化膿性汗腺炎は心血管リスクを上昇させる?!

化膿性汗腺炎は、慢性の炎症性皮膚疾患のひとつであり、若年層の女性に多く発症します。しばしば再発を繰り返し、日常生活に支障がでることもある皮膚疾患ですが、心血管疾患との関連も指摘されています。

化膿性汗腺炎と炎症反応

化膿性汗腺炎は、アポクリン汗腺の多い場所に発症しやすく、痛みをともなう腫れや膿瘍がみられる皮膚疾患です。長期にわたり繰り返し発現し、症状がひどい場合には、日常生活が制限されることもあります。

病変部では、細菌感染がみとめられますが、そのほか、TNFやIL-1β、IL-10、IL-17などの炎症性サイトカインの増加や、血中TNF濃度の上昇がみられます。

さらに、化膿性汗腺炎の患者さんは、乾癬患者さんと比べても、血中の白血球が多く、CRP値も高いことが報告されています。


写真はイメージです。 photo by photo AC

心血管リスクとの関連

化膿性汗腺炎と同じく、慢性の炎症性皮膚疾患のひとつである乾癬では、研究が重ねられ、メタボリックシンドロームを合併しやすいことや、重症の場合には、動脈硬化や心筋梗塞などの心血管疾患のリスクが高くなることがわかっています。

化膿性汗腺炎でも、肥満や糖尿病、高トリグリセリド血症、低HDLコレステロール血症、メタボリックシンドロームとの関連が報告されており、心血管リスクの上昇に関与する可能性が指摘されていました。しかし、実際に、化膿性汗腺炎患者さんの心血管リスクについて明らかにしている報告は、今まであまりありませんでした。
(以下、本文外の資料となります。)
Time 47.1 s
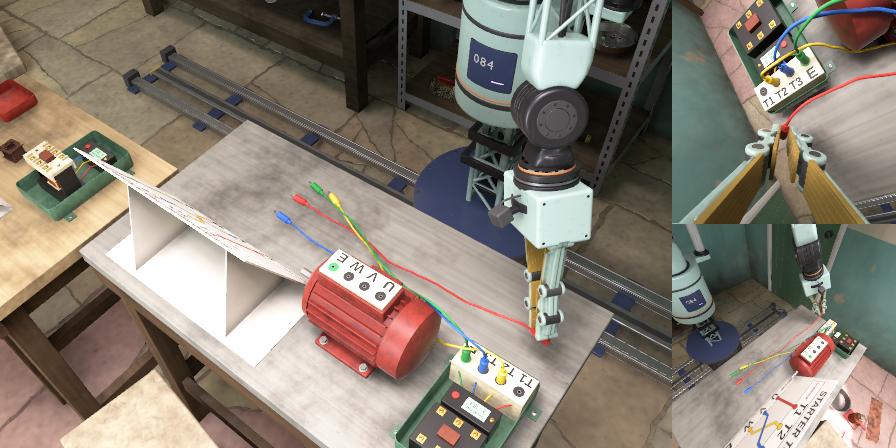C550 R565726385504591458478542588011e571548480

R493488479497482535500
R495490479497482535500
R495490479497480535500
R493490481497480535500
そこで、「Risk of Major Adverse Cardiovascular Events and All-Cause Mortality in Patients With Hidradenitis Suppurativa」では、化膿性汗腺炎と心血管リスクとの関連性について報告しています。
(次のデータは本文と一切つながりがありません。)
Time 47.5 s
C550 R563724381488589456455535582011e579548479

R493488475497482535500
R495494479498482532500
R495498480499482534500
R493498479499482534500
5964人の化膿性汗腺炎の患者さん(平均年齢37.7歳、女性72.9%)と、患者群と性別や年齢が合う対象群29404人を対象に、心筋梗塞、脳卒中、心血管関連死亡などの発生率について比較しています。また、化膿性汗腺炎は肥満と関連しており、見かけ上、心血管疾患の発症率を上昇させる可能性があるため、肥満と関連の強い重症乾癬患者さんの対象群(13093人)も設定し、同じく、化膿性汗腺炎患者群と比較しています。
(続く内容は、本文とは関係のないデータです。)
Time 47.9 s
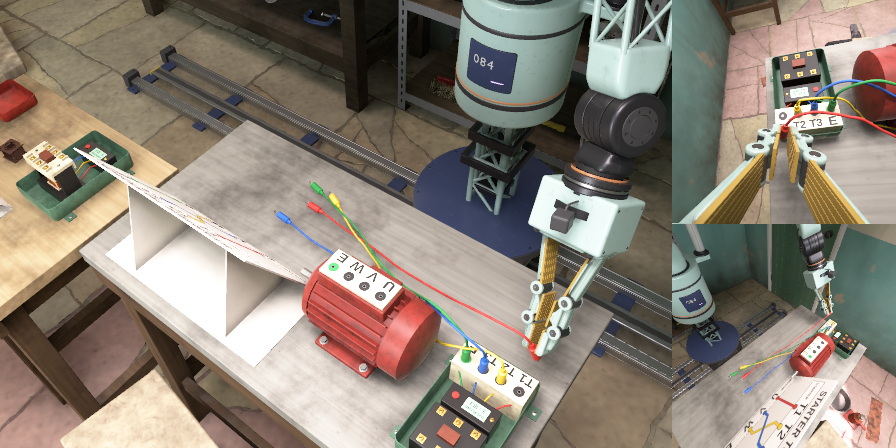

平均7.1年におよぶ追跡調査の結果、対象群と比べた化膿性汗腺炎患者群の発症率比は、心筋梗塞1.57、虚血性脳卒中1.33、心血管関連死亡1.95、主要心血管イベント1.53、総死亡1.35となり、化膿性汗腺炎患者群ですべて有意に高い結果となりました。また、重症乾癬患者群と比べると、心筋梗塞1.00、脳梗塞0.93、心血管関連死亡1.58、主要心血管イベント1.08、総死亡1.09となり、心血管関連死亡のみ化膿性汗腺炎の患者群で有意に高くなりました。

これらの結果から、化膿性汗腺炎は、心血管イベントと総死亡リスクを上昇させる独立した危険因子であることが示唆されました。また、重症乾癬患者さんに比較しても、心血管関連死のリスクが高いことがしめされました。


写真はイメージです。 photo by photo AC

いままで化膿性汗腺炎と心血管リスクについての研究はあまり行われていませんでしたが、今回の結果から、化膿性汗腺炎も他の慢性炎症性疾患と同様に、心血管リスクを上昇させる危険因子となることが明らかになりました。